How to Recognize Human Activity and Pose Estimation Using alwaysAI

By Andres Ulloa • Feb 14, 2020

The ability to recognize human activity with computer vision allows us to create applications that can interact with and respond to an user in real time. For instance, we can make an application that gives feedback to a user in the moment so that they can learn how to recreate the perfect golf swing, or that sends an immediate alert for help when someone has fallen, or that generates an immersive augmented reality experience based on the user's position.

In computer vision we use a technique called pose estimation to achieve these goals. Pose estimation maps out a person’s physical frame in an image by assigning sets of coordinates known as key-points to specific body parts (some pose estimation models return vector maps, while others return key-points. We will be focusing on a model that returns key-points in this guide). Once we have this map of key-points, we can begin to determine a person’s activity based on their positions in a video stream.

alwaysAI provides a set of open source starter models in the Model Catalog.

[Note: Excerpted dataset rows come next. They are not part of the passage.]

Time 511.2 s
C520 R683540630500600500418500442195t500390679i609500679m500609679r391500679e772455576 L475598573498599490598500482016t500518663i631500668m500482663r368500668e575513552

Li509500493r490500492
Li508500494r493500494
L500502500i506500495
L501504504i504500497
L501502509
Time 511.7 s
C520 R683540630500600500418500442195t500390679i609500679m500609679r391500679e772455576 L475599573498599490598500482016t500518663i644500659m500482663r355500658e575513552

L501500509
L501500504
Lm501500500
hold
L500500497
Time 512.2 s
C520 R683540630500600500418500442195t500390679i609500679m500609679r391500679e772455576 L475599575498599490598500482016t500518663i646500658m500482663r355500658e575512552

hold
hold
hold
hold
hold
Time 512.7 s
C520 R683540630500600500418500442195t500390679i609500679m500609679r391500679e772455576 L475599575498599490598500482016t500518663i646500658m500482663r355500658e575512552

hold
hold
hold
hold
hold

The following example uses one of the starter models with a simple algorithm in order to achieve its goal.

Doing the YMCA

In this example we'll be using the alwaysai/human-pose model, along with a set of checks to determine if someone is performing a “Y,” “M,” “C,” or “A” pose. Then we’ll overlay the corresponding letter on the screen when the person in the image is in one of these poses.

The final code for this project can be found at this GitHub repo.

ymca, Human Activity Using alwaysAI

I’ll be prototyping this application on my laptop running Ubuntu, and then deploying it to an edge device. If you use Windows or MacOS, you can develop this app using remote development and your edge device.

To get started, we’ll use the real-time pose estimator app from the set of basic starter apps provided by alwaysAI.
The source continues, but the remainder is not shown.